The Bureau of Economic Analysis released Gross Domestic Product (GDP) data for the second quarter, and it disappointed economists and analysts with its small +1.3% annual growth rate. The real surprises, however, were in the details of five years of revisions, especially that made of the first quarter of 2011. The new data for Q1-2011 was revised down, significantly, from the initial +1.9% to only +0.4%.
There revisions also showed that the recession was deeper than originally reported. The original data showed that the economy surpassed the level of Q4-2007, when the recession started, in Q4-2010. These new data showed that the economy had still not reached those levels.
GDP data are reported on a real basis, that is, adjusted for inflation, and also on a quarterly annualized basis. That means that the data compare what happens between quarters. So the Q2-2011 report showed economic growth of +1.3%. That means that if the economy were to grow for a whole year in the way it did from Q1 to Q2, it would be at an annual rate of +1.3%. So the report really means that growth from Q1 to Q2 was actually 1.3/4, or roughly +0.33%.

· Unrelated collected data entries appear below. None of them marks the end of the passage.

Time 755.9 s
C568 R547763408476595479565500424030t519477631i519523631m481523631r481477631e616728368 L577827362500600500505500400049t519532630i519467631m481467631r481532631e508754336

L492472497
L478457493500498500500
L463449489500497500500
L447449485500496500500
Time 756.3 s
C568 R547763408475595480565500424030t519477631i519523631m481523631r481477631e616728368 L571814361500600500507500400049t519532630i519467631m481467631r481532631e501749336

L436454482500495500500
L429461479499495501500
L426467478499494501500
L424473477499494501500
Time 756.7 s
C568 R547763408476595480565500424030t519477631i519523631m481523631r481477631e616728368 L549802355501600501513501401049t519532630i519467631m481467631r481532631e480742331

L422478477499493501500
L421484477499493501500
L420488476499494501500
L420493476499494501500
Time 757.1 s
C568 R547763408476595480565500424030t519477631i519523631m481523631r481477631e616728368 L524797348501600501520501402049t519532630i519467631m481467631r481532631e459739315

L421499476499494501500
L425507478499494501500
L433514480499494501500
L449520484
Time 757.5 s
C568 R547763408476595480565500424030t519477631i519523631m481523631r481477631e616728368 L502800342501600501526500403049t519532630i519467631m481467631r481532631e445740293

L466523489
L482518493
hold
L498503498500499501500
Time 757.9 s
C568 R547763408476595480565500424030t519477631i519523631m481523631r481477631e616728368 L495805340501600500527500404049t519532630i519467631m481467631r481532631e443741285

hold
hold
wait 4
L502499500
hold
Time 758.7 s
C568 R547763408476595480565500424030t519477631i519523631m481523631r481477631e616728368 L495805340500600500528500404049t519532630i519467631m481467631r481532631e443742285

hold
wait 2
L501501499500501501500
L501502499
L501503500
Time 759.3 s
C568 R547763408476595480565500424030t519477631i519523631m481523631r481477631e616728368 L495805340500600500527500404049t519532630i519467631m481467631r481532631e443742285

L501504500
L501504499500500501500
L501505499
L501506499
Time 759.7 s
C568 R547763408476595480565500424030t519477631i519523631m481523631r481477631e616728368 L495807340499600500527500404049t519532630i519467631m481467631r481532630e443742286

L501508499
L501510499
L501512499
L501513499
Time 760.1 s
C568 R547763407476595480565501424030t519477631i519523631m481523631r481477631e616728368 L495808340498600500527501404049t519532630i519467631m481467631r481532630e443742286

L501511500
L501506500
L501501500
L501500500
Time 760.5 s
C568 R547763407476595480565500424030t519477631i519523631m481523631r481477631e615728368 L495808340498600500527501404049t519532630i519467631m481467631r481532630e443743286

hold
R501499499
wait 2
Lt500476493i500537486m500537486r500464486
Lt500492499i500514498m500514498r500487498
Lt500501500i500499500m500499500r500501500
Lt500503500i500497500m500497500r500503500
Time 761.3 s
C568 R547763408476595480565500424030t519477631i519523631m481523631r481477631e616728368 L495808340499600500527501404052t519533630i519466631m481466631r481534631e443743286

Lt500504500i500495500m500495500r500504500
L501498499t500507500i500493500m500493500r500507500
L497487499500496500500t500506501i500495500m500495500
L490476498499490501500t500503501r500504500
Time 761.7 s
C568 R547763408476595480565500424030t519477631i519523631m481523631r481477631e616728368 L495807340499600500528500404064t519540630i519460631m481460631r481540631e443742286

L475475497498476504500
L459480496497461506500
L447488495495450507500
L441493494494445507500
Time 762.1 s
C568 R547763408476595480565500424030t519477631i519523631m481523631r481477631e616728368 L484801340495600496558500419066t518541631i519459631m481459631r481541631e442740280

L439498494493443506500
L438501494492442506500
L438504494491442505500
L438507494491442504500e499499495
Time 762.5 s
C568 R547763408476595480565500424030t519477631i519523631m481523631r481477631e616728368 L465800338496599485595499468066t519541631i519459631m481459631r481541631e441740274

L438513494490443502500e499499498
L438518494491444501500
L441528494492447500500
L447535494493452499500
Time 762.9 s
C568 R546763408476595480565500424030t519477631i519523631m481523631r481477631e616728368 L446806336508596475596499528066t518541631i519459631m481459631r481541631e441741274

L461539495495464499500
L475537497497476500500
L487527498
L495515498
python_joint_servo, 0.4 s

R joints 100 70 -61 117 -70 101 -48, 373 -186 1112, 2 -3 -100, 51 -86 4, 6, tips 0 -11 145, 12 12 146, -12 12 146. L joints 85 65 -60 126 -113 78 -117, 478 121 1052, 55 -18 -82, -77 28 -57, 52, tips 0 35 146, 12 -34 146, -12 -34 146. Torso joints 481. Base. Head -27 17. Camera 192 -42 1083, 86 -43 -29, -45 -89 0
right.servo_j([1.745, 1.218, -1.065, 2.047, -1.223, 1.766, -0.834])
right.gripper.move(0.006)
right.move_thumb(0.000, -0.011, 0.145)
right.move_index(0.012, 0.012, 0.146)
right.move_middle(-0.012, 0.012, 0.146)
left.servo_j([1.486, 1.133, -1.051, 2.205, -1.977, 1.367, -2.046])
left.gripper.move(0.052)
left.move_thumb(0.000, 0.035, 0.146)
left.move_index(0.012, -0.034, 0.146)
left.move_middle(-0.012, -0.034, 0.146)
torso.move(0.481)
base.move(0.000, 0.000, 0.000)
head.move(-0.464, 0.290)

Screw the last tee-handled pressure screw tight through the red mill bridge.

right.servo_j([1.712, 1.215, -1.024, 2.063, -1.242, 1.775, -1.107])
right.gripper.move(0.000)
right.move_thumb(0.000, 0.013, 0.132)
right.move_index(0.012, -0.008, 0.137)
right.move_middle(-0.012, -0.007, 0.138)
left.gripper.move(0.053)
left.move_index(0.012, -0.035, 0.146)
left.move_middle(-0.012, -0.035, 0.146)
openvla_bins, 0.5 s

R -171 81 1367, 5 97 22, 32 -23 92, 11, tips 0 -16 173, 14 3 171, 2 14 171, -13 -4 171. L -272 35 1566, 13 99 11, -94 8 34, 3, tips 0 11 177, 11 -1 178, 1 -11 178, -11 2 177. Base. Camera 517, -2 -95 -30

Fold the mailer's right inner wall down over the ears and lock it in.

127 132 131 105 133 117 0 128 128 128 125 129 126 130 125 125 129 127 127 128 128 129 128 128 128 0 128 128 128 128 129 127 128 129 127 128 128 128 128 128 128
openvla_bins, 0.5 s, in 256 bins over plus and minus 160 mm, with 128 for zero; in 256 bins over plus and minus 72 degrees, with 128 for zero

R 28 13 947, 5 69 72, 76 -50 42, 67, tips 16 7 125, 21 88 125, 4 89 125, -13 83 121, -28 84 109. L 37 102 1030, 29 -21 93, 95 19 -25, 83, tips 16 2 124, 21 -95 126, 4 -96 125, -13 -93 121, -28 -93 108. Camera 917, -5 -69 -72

Quarterly data tend to jump around a bit, so we prefer looking at GDP on a year-to-year (Y/Y) basis. That is, we'd prefer to compare Q2-2011 against Q2-2010. The chart below shows the GDP comparison on this basis (click chart to enlarge):
The chart shows that the recession (Q7-2007 to Q2-2009) was deeper than originally reported.
On an inflation-adjusted dollar basis, the revisions also showed that the recovery was not completed in Q4-2010, but is still underway (click chart to enlarge):
The economy is still faltering. While there was great hope that successful completion of the debt ceiling negotiations would be met with economic enthusiasm, from what we know of the agreements as proposed is that, as usual, the debt ceiling is just raised, and there is a lot of kicking the can down the road, so each side can blame the other for lack or restraint or lack of cooperation, and spending can continue.
The
ISM report of Monday, August 1, showed a decline in manufacturing growth ahead, further underscoring the the debt limit debate actually has little to do with the underlying economic realities. On Wednesday, the ADP employment index, ISM non-manufacturing index, and factory orders will be reported, and then attention will shift to employment. Thursday's initial jobless claims will be eyed to see it stays below 400,000 as it was last week (last week's data may be revised to be above that), and then Friday's unemployment report will be viewed as exceptionally important. It is likely that the workforce will continue its contraction, and that the unemployment rate will stay about the same.
Any approved debt deal still has to be viewed in this grander context, so it's important not to get carried away with any budgetary enthusiasm:
1) The economy is slow and the risks of another recession are rising (it is more likely that the muddle will continue); there will be growing pressure for more stimulus in coming months.
2) The Fed is continuing QE2 by replacing whatever bonds mature and replacing them with new purchases; it is likely they will have a QE3 but will not call it that or call attention to it. The dollar will stay weak and is likely to become weaker
3) The barrage of regulations and taxes for 2013 and 2014 are still on track for implementation
4) The incentives against hiring in the tax law and upcoming regulations will ensure that businesses will continue to spend money on efficiency rather than expansion, which usually means more money for computing and communications, and anything else that streamlines operations and cuts costs at the same time.
None of this adds up to a robust economy. Work and invest accordingly to profitably navigate what's ahead.